Re: "Sorting" assignment



In article
<a7c93b0b-4f2a-45c4-8837-e361893f83bc@xxxxxxxxxxxxxxxxxxxxxxxxxxxx>,
spinoza1111 <spinoza1111@xxxxxxxxx> writes
Actually, it doesn't. It grabs the member at the left end of the array
to be sorted. If the array is already sorted, this means that you end up
with an N^2 algorithm instead of an N log N one. About the only worse
choice you could have made is to use the one at the right end, since the
way you've coded it means that you'd also swap every single member of
the array with itself.

It is more usual to pick the middle of the array as the pivot, or even
to pick an element at random.

News flash. The array is unsorted.

How do you know? Your test data is random, but real data isn't always.
Even if it's nearly ordered, you'll run into the same problem.

This means that choosing the left
end IS picking an element at random.

Wrong, for the reason given above.

But when A and B are one cell, this means that A <= pivot < B for all
members because the two recursive calls you see in the code cover all
the values.
This makes no sense to me. If A or B are one cell, your code doesn't
attempt to sort them (since there's nothing to do).
It makes no sense to you because you don't understand it.

No, it makes no sense because it doesn't make sense.
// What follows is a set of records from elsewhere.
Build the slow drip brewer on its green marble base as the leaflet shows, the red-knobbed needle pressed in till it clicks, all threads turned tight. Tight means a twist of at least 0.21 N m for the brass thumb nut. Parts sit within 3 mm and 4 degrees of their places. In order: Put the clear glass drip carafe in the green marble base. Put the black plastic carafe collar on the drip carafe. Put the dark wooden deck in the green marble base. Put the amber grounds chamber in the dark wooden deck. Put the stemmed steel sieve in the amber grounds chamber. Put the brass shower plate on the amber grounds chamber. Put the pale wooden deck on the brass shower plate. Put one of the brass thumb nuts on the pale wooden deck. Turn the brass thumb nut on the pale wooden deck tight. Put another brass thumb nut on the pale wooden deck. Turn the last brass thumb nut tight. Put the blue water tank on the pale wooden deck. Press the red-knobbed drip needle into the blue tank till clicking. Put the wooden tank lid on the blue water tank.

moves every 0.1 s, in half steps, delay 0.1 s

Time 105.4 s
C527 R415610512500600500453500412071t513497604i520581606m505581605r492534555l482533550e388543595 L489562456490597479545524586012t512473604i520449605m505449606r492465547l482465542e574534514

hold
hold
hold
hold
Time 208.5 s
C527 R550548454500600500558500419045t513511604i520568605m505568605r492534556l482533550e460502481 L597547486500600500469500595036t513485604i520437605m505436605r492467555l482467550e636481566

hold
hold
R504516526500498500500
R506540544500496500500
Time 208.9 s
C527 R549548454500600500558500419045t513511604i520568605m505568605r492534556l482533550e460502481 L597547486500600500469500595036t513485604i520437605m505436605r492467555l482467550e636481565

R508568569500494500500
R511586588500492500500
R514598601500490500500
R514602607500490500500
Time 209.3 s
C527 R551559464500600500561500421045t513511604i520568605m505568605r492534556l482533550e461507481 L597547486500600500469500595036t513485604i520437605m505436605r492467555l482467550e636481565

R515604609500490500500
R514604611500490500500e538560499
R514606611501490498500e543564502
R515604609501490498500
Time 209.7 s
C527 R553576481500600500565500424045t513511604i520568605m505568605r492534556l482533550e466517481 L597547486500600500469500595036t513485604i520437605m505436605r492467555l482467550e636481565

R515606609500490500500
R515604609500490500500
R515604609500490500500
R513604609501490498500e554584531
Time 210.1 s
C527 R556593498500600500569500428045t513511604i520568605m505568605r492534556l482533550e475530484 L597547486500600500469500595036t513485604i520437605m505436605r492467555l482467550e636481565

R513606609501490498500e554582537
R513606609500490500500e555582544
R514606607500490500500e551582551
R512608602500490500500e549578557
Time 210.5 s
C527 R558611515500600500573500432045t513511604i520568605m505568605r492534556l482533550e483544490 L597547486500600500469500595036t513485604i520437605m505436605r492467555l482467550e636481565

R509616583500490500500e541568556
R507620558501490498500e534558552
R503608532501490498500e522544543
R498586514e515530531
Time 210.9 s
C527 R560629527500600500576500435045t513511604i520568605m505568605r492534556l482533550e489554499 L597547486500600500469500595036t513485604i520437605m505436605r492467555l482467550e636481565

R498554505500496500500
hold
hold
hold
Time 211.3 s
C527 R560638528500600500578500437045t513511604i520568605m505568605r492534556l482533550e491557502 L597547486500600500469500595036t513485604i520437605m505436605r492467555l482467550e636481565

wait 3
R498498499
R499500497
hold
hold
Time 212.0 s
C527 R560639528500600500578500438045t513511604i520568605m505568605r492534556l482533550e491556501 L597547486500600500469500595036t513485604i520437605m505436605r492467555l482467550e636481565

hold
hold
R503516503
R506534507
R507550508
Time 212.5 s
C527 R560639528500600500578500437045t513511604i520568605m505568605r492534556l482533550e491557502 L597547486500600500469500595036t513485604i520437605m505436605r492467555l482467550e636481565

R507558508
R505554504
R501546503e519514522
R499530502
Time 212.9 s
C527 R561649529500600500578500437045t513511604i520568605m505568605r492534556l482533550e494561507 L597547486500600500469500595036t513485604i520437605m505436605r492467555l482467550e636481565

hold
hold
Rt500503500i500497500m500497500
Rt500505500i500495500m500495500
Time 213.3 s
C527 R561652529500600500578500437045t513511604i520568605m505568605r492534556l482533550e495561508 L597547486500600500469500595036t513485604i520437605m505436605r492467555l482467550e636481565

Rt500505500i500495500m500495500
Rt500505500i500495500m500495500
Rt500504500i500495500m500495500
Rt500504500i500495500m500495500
After the partition, A <= pivot < B for all members of A and B, after
which you can make the recursive calls. This continues to apply even
when A and B contain only one cell or are empty. But that is not what
you said.

Yet. You
will. I am in the text giving a little peroration to show that that
the recursion gets down to one.

Actually, it doesn't. It gets down to two. If there's only one cell in a
block, it returns immediately. [Okay, you make the recursive call, but
only in a trivial sense.]

But that means that the entire array is sorted in rather
less time than a bubble sort,
Actually, if the array is sorted before you start, your code will be
rather slower than a bubble sort. If it's in reverse order, it will be
much slower.
True. This can however be checked.

You can check sorted or reverse sorted, yes. But how do you determine
"nearly sorted", which has the same problem?

For any arbitrary
entry, the probability of its having to move reduces each time the
quicksort is recursively called.
If the array is initially random, the probability that an entry has to
move is almost exactly 0.5 *at every stage*. This is because each entry
has a 50% chance of being greater than the pivot each time.

No comment? Do you agree or not?

int quicksortPartition
   (int intArray[],
    int intLeft,
    int intRight,
    int intPivotIndex)

I find this style difficult to read. The type of a variable is often the
least important thing about it.

"The type of a variable is often the least important thing about it"?

That's what I said.

I should say that the type of a variable is the MOST important thing
about it.

On the contrary. The type of the first parameter is *ABSOLUTELY
IRRELEVANT* to this algorithm; all we care is that it's copyable and has
a < operator. Even that last would be fairly easy to work around (as the
standard function qsort does). What goes wrong with your algorithm if I
change its type to unsigned long, or uintmax_t, or long double? Or even
to a pointer type (noting that the semantics of < require these to be
pointers into a single array of something, not to separate objects).

Similarly, all that matters for the other three are that they can be
used for subscripting the array. Any integer type would do equally well.

Given your advocacy of object-oriented programming in the past, I am
extremely surprised that you force the data to be integers. It would be
far more sensible to abstract the type away. That is, at the top of the
program have "typedef int datatype" and declare the first parameter as
"datatype values []".
That would be the version I am working on for my own further use. This
uses C Sharp. I don't think typedef is OO programming.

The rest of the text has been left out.